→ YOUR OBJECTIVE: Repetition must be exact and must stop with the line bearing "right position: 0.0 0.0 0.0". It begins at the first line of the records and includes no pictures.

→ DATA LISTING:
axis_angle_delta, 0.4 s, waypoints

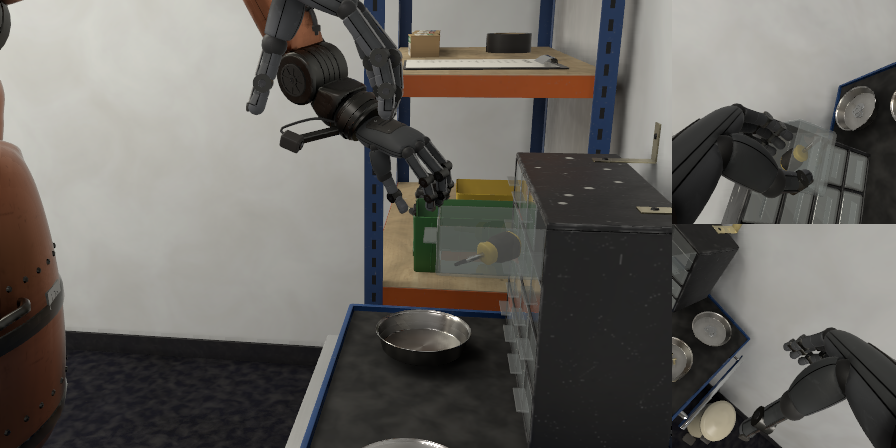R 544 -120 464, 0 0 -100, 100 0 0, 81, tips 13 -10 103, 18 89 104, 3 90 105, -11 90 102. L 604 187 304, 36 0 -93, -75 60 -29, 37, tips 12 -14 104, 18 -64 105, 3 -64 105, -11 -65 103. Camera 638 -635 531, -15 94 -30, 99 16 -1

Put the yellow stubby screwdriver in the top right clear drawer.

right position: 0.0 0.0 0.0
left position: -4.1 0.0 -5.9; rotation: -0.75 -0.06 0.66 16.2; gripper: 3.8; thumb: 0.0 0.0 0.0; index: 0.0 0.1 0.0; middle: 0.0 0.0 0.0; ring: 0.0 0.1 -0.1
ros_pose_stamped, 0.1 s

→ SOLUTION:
axis_angle_delta, 0.4 s, waypoints

R 544 -120 464, 0 0 -100, 100 0 0, 81, tips 13 -10 103, 18 89 104, 3 90 105, -11 90 102. L 604 187 304, 36 0 -93, -75 60 -29, 37, tips 12 -14 104, 18 -64 105, 3 -64 105, -11 -65 103. Camera 638 -635 531, -15 94 -30, 99 16 -1

Put the yellow stubby screwdriver in the top right clear drawer.

right position: 0.0 0.0 0.0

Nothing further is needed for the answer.